It's just about 3AM and I swear that I'm in hell. I haven't even gotten through half of the material and I just cannot stop throwing up. I'm not keeping anything down, not even water or coffee. I've lost count of how many times I've been sick in the past two days, and I have lost track of my intakes and outputs because I frankly just have no idea. I feel terrible. I wish my roommate was here. She's the only one that can help me when I'm like this. I tried talking to the bf but he just doesn't get it and says that everything always works out for me in the end. That's just because he doesn't see how much freaking blood and sweat has to be drained from me to allow for this to all fall together. He thinks that it just happens magically. He doesn't want me to talk about my stress, he doesn't want to hear about it, he doesn't want to know about all my "cabeza issues". He asks sometimes, but he doesn't actually want to know. I support him through his most stressful life events but, when it's my turn, I'm just too much so he stops answering or just goes to bed. I know that it's terrible for me to say this, but I'm kind of relieved that he's gone home for Spring Break.
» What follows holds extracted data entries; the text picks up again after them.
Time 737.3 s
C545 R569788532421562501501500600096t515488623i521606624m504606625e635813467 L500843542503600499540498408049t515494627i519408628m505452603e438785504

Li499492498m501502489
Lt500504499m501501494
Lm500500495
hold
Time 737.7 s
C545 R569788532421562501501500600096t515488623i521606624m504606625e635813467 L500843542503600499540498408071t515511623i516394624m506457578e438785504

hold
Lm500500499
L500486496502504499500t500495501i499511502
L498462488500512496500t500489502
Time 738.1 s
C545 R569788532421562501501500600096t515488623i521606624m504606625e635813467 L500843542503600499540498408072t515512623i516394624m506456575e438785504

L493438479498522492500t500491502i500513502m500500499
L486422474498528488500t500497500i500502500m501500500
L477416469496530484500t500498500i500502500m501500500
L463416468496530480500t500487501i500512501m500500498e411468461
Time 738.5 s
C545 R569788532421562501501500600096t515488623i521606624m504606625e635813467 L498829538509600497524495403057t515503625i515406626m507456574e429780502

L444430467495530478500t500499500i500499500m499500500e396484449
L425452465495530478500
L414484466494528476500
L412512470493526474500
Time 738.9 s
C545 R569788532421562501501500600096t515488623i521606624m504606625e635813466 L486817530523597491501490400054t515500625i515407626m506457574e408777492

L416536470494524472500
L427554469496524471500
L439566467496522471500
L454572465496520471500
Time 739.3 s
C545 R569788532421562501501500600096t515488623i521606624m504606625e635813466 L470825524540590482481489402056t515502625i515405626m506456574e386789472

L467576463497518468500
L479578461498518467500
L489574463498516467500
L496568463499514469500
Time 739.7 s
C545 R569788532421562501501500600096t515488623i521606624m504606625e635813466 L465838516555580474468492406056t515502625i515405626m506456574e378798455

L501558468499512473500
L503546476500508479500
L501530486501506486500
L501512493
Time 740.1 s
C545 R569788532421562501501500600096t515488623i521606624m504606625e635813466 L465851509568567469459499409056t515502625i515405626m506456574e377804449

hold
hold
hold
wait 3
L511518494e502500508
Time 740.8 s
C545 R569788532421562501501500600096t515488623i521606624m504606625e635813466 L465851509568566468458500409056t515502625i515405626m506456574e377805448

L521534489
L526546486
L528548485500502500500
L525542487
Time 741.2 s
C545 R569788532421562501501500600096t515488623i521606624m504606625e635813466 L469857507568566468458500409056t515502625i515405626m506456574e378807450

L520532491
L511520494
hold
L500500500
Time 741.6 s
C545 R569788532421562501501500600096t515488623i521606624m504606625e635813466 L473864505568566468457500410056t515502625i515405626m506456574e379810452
I won't be seeing him for at least a week and a half, and I just really need that break and that distance. I can't deal with him constantly trying to impose himself on me. I just can't. And I can't deal with trying to say no to him and failing miserably. I need to focus, and he doesn't get or respect that, so thank God that he isn't here. I know. I'm a terrible person.
I'm just sinking right now. I hear everyone partying outside (it's a city-wide all-nighter tonight, where bars and restaurants and theaters and clubs are staying open all night long). When's the last time that I went out partying? When's the last time that I've even WANTED to go out partying? I just want to hide. All the time. I want to hide my body, I want to hide my fat, I want to hide my misery. I have no right sharing any of it with the outside world. I had to take the subway and the bus home before, and I couldn't stand looking at my reflection in the glass. I couldn't stand the sight of me. I couldn't stand other people's eyes on me. I know that this is getting bad, that I just want to be home all the time. I don't see the point of leaving my house. I seem to have cut my old friends out of my life. They don't even bother inviting me to things anymore because they know that I'll say no or invent some excuse. I don't want to go out, I don't want to be seen, I don't want to have to fake a smile or a laugh or make small talk. It's too exhausting and I can't do it anymore. I supported all my friends for so long, I was everyone's mother for so many years, I was everyone's "3AM" person to call, but I just can't do it anymore. Where are my "3AMs"? I don't even want their help or support because I'm too ashamed of who I've become. They wouldn't recognize me. I don't even recognize myself. So I just want to hide in my freezing apartment and not have to share how much I hate myself with the outside world. I know that I sound crazy. I swear that I'm not though. I just know how terrible a person I am inside, how much negativity I have accumulated, and I don't want to spread it like some sort of disease.
I think my face is starting to look a bit thinner. I just want my eyes to sink in and my cheeks to hollow out so that at least I can look as sick as I feel inside. I don't know if I'm just hallucinating it though, because the rest of me is still just as fat. I'm so tired. I want the world to see how tired I am so that everyone will know to leave me alone. Maybe if they see how broken I am, I won't have to fake anything or try to explain. My face will be enough.
Have to go back to studying beautiful bones and muscles and tendons and ligaments. I just wish I was thin enough to feel them all perfectly on myself, my very own living anatomy to study.
Good night. It'll be a long one for me.